MORRISON: No, he doesn't have a point. Spirituality is important, but it doesn't cause or prevent serial killers. Drugs and alcohol, again, are not involved in serial killings. These are myths that people have. And nobody's ignoring spirituality. But what we're talking about here are individuals who are often the personification of what we call evil. KING: Because Gregg McCrary when Ted Bundy died, he said that it was pornography that caused him to do it.

MCCRARY: That's debatable. If anything, he's trying to project blame off on some -- to project blame and responsibility off of himself and on to anything else, which is commonly what we see. If it was pornography, we'd have a lot of serial murders because it's a billion dollar business, and a lot of folks are watching it. So...

KING: Is it -- is it my read, Gregg, that it's getting worse or has it always been around?

MCCRARY: It's always been around. We go back to medieval times in villages where they'd find some villager horribly killed and mutilated. That gave birth to the myth of werewolfs and vampires that would come out at night and do these things. In fact it was probably serial murder in their village. And they couldn't believe anyone was capable of such horrific violence. We know better now. I don't know that it's any worst. I think we're getting better at identifying it and getting it out in the open and talking about it like we are tonight.

KING: And also we have so much news coverage in so many areas that we get more attention, right.

MCCRARY: Twenty-four/seven.

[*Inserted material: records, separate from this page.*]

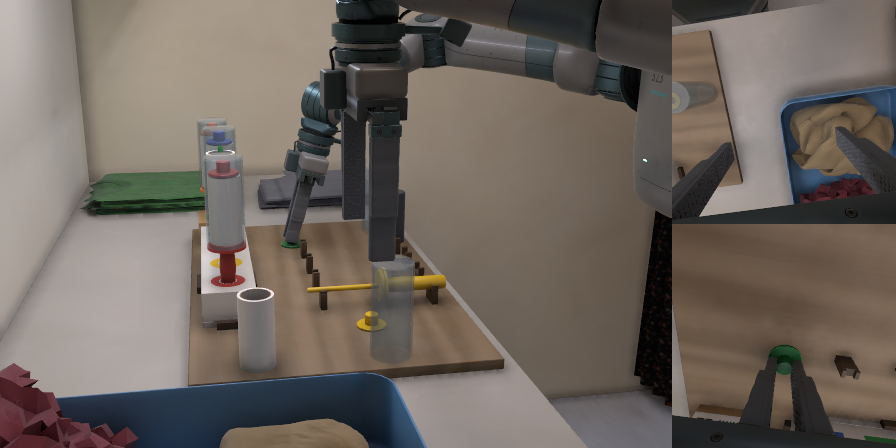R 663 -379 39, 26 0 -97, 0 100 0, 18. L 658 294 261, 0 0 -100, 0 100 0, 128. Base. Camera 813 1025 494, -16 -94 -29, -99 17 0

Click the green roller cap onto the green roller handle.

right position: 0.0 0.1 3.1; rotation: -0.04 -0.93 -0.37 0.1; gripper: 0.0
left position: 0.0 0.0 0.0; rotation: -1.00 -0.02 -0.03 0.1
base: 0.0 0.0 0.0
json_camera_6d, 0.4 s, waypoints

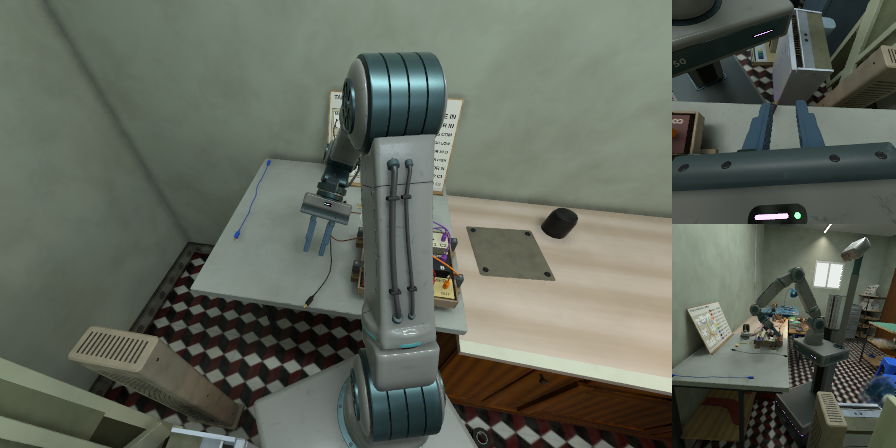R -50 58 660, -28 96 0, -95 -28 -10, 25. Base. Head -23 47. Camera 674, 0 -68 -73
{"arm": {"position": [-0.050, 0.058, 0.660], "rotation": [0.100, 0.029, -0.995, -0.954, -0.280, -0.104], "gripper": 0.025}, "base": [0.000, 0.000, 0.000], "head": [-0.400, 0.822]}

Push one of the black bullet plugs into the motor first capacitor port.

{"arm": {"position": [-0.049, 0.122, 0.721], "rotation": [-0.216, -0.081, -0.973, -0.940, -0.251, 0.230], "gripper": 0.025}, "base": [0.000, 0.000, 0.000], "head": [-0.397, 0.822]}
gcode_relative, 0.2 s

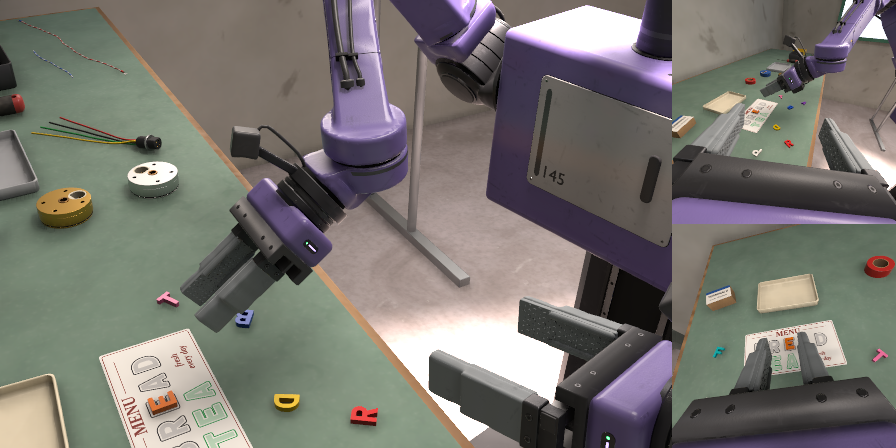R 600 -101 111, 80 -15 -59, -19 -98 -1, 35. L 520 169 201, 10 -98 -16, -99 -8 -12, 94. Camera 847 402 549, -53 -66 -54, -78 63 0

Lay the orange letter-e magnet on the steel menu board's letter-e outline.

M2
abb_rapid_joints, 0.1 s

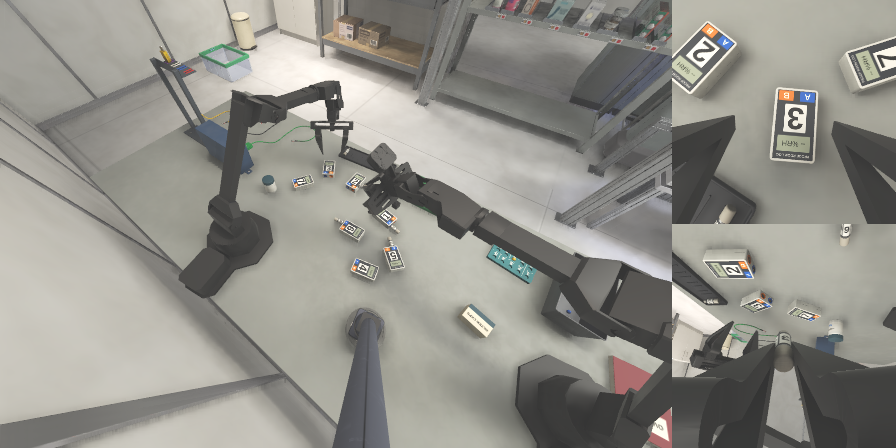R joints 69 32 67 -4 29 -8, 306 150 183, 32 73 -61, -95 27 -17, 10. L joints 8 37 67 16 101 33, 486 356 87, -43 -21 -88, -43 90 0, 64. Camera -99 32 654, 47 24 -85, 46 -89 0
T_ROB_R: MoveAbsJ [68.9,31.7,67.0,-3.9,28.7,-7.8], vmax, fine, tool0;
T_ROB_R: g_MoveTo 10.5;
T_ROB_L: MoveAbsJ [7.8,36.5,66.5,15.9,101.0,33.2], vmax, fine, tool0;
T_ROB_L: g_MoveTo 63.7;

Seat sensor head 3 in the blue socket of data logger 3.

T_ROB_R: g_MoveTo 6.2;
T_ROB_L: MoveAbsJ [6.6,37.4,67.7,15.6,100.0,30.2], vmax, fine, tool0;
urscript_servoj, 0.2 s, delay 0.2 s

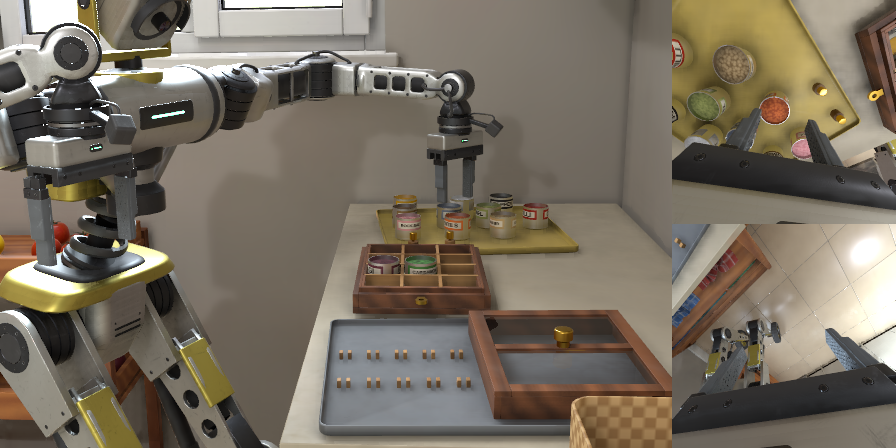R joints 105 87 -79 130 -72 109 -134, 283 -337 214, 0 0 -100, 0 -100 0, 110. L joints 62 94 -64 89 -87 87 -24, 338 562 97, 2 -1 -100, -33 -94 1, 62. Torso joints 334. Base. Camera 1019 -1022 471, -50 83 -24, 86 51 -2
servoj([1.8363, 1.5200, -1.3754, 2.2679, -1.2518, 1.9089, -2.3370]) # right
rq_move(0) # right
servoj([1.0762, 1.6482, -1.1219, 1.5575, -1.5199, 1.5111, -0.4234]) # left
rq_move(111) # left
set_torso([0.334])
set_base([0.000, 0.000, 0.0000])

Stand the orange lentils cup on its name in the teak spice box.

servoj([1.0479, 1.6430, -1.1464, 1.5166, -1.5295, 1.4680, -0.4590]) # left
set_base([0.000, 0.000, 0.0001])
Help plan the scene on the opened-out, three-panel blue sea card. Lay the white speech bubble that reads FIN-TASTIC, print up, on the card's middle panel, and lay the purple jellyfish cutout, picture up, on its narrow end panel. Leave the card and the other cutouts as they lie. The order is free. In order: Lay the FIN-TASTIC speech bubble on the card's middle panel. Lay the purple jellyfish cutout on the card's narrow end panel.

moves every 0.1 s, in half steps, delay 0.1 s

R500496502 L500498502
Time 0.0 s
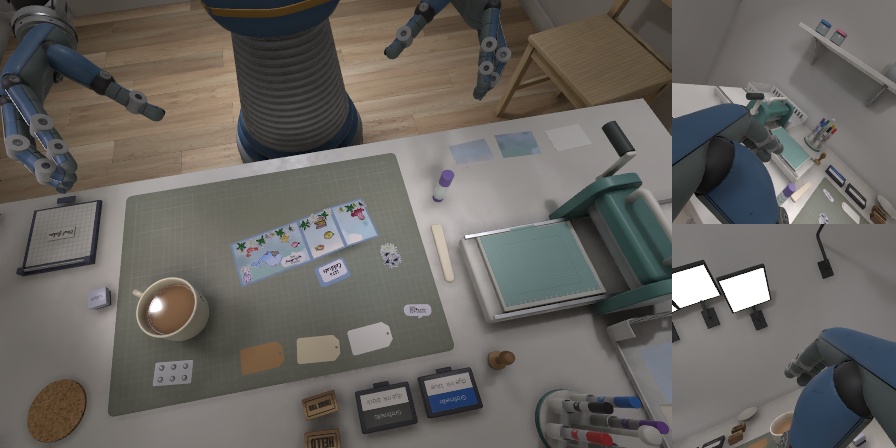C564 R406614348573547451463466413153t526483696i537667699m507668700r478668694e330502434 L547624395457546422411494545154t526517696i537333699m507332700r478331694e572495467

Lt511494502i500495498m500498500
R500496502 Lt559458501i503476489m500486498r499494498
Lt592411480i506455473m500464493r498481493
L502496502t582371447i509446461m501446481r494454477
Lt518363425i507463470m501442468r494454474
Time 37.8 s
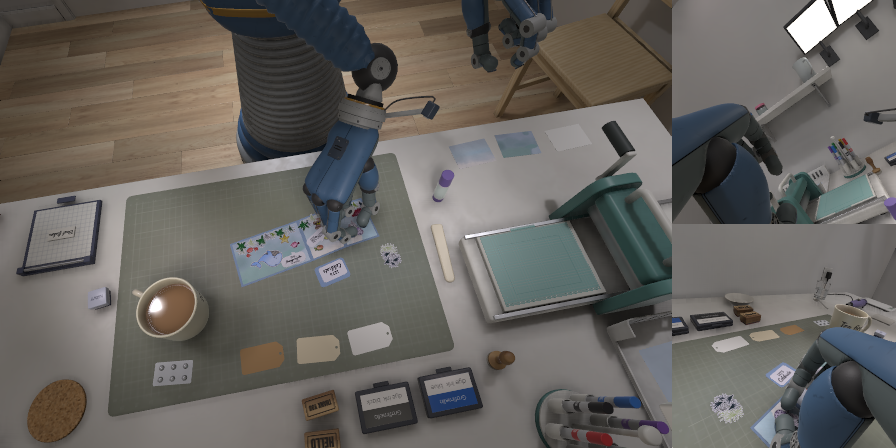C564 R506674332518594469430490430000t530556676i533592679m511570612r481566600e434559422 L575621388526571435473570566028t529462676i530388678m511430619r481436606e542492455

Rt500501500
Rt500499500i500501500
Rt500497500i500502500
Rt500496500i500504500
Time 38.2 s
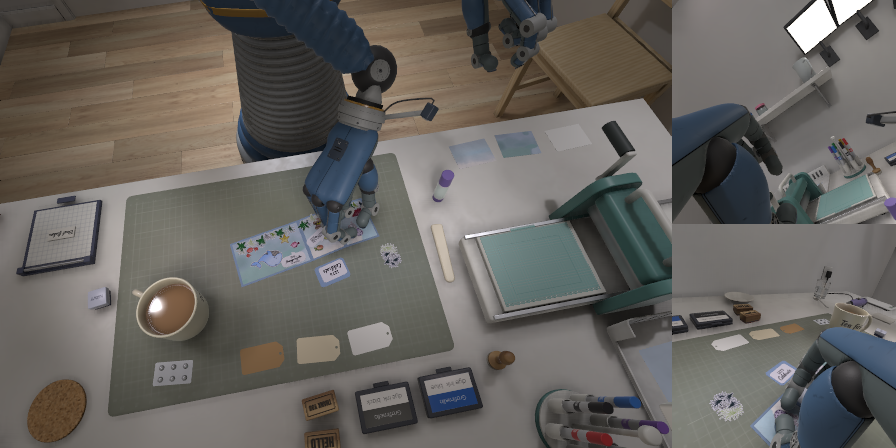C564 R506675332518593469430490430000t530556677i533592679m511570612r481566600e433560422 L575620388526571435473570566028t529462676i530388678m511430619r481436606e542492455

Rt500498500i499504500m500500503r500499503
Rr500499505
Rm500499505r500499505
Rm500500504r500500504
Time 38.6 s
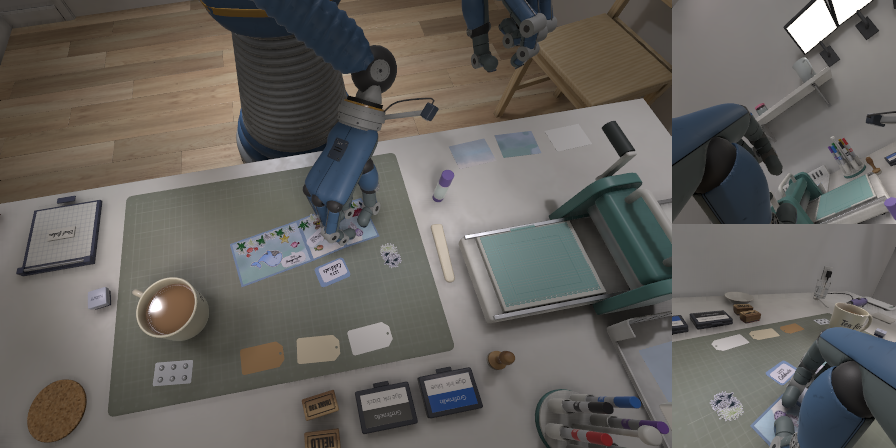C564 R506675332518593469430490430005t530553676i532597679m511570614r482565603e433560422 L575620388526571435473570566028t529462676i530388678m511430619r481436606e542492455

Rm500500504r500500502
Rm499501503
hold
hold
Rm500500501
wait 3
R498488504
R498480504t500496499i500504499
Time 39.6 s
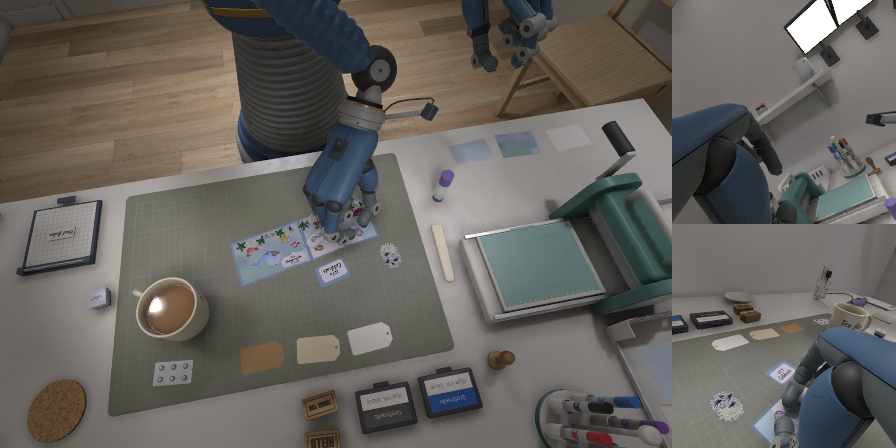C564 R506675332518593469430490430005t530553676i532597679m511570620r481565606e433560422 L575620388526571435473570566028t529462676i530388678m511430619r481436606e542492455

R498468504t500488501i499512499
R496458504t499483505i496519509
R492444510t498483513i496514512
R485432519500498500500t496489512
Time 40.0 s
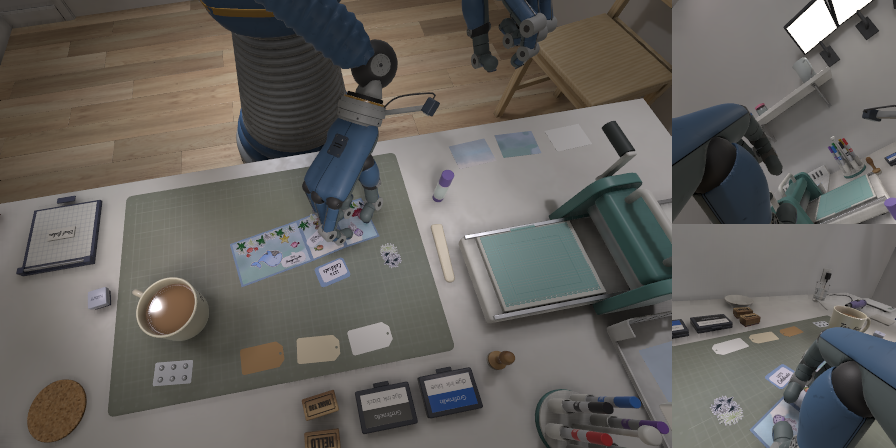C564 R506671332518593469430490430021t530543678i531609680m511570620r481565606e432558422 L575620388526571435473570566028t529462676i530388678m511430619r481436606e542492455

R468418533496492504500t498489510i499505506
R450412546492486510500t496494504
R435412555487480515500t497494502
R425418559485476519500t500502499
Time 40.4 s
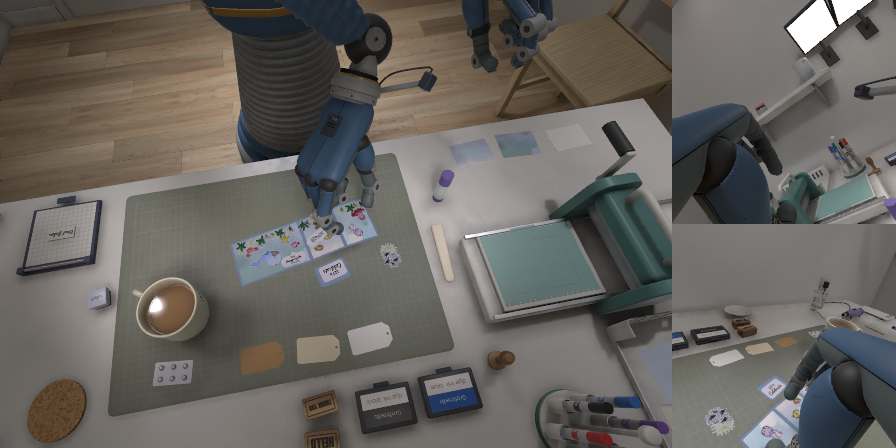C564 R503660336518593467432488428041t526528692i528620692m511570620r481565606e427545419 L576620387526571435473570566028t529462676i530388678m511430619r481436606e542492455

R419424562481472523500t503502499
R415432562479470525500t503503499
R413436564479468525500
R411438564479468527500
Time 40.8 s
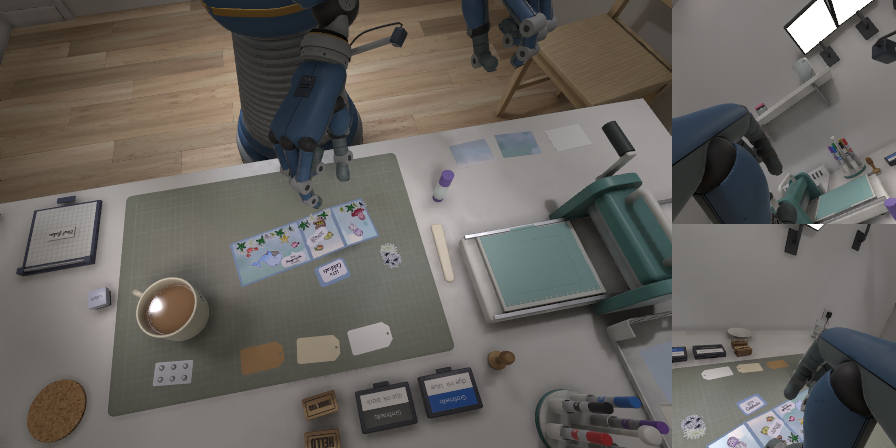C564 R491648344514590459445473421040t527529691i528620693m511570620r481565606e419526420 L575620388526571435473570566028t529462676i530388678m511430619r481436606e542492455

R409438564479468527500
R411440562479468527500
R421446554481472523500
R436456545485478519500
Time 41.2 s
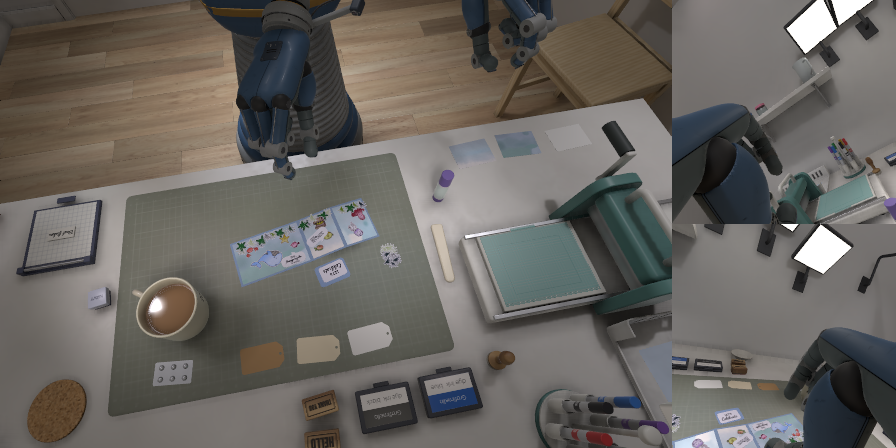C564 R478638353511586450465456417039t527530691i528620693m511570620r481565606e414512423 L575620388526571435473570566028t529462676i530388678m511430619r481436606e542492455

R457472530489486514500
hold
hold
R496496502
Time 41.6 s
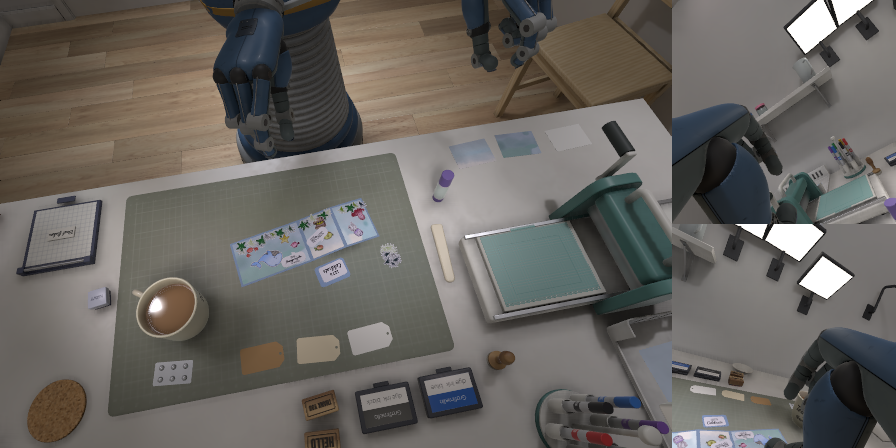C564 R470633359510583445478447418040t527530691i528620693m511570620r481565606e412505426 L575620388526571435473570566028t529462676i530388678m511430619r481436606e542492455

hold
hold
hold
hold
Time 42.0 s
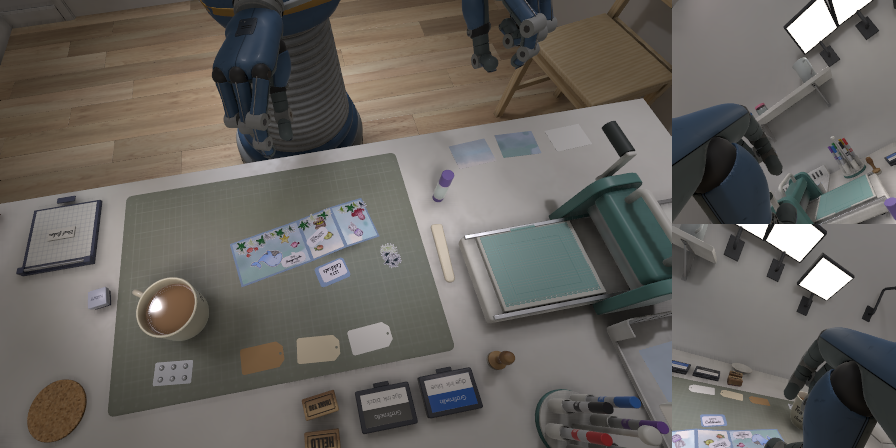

CNN, these 24/7 news channels, they're all over a case like this. I mean, the Beltway sniper when that was going on, as you know, the minute they stopped covering it, the ratings dropped. So, they'd get right back covering it again whether there was anything new to talk about or not. So, that brings a lot of attention to it.

KING: We're going to do a lot more on this. And I thank you all for an illuminating hour. Dr. Kathleen Ramsland, Dr. Martha Stout, Dr. Helen Morrison, and Gregg McCrary.

Tomorrow night, we have an extraordinary night for you. I will not be the host tomorrow night. The host is Jiminy Glick. You know him as Martin Short. Jiminy Glick takes over LARRY KING tomorrow night. Lauren Bacall on Friday.

Now, Aaron Brown, host of "NEWSNIGHT," you top that. Do better than Jiminy tomorrow.